Clotting times and a buccal mucosal bleeding time can be measured for detection of coagulopathies or thrombocytopathia (if the number of platelets is known to be normal). With acute rodenticide poisoning, the OSPT is often elevated initially because factor VII (part of the extrinsic pathway) has the shortest half-life of the vitamin K-dependent factors. Blood samples may be sent to specialist laboratories for measurement of levels of clotting factors (VIII and IX), von Willebrand's factor and proteins present in the absence of vitamin K (PIVKAs). Changes on a biochemical profile should indicate any severe hepatic disease and faecal samples can be collected for detection of Angiostrongylus vasorum if this is suspected.

Diagnostic Imaging

Effusions are easily diagnosed by ultrasonography and this modality may also be used to guide fine needle aspiration to obtain a sample of the fluid. As blood clots, the development of a granular texture should become evident as the fluid is scanned. Effusions also produce a distinctive pattern on plain radiographs:

  • With pericardial effusion, the heart may appear to be generally enlarged with a globular shape. There may be a crisp cardiac silhouette (as the heart is moving within a stationary bag of fluid) and a hypovascular lung pattern due to pulmonary underperfusion.
  • With ascites, there is a loss of serosal detail due to the presence of fluid in the abdominal cavity. This appearance may also occur with large abdominal masses and in emaciated animals. The shape, size and location of the spleen may be altered if it harbours a mass. If haemangiosarcoma is suspected, the heart should also be scanned as affected animals often have concurrent right atrial haemangiosarcomas.
  • With pleural effusions, the lung lobes are contracted and lobulation is evident. Areas of peripheral radio-opacity should be evident, especially peripherally in the chest. There may be signs of hypovolaemia, including a hypovascular lung pattern and microcardia.

Cytology

Definitive diagnosis of any effusion relies on collection of a sample and cytological analysis. A refractometer can be used to measure the specific gravity of the fluid. The following features are typical of a haemorrhagic effusion:

Appearance Turbid, red fluid which may contain blood clots
Specific gravity 1.025 - 1.040
Total protein > 30g/L
Nucleated cells 1.5 - 10 x 10e9/L of which the WBC will derive from peripheral blood

Treatment

In a case with ongoing haemorrhage, the source of this should be identified and techniques applied to achieve haemostasis. This may require an exploratory laparotomy and organ removal for bleeding abdominal masses. Care should be taken with trauma patients as they will often have multiple injuries. Animals with significant blood loss may require a transfusion of whole blood but the exact transfusion trigger depends on the chronicity and severity of the haemorrhage.

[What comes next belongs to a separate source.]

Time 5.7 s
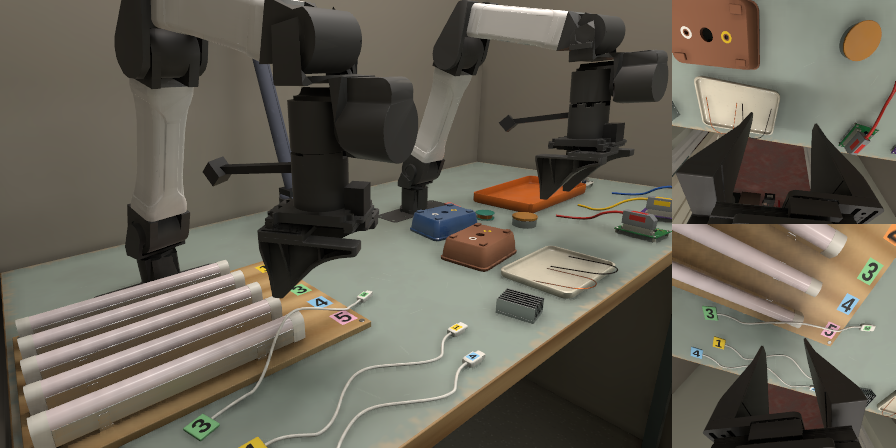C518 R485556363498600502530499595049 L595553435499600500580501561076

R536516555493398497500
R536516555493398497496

Coagulopathies are treated according to their cause. Factor VIII and Von Willebrand's factor may be supplemented with cryoprecipitate whereas animals with rodenticide poisoning should receive regular injections of vitamin K and intensive monitoring. Transfusions may be required if the bleeding cannot be controlled.

Pericardial effusions that are causing tamponade should be drained by pericardiocentesis but, if the effusion is recurrent, pericardectomy may be indicated.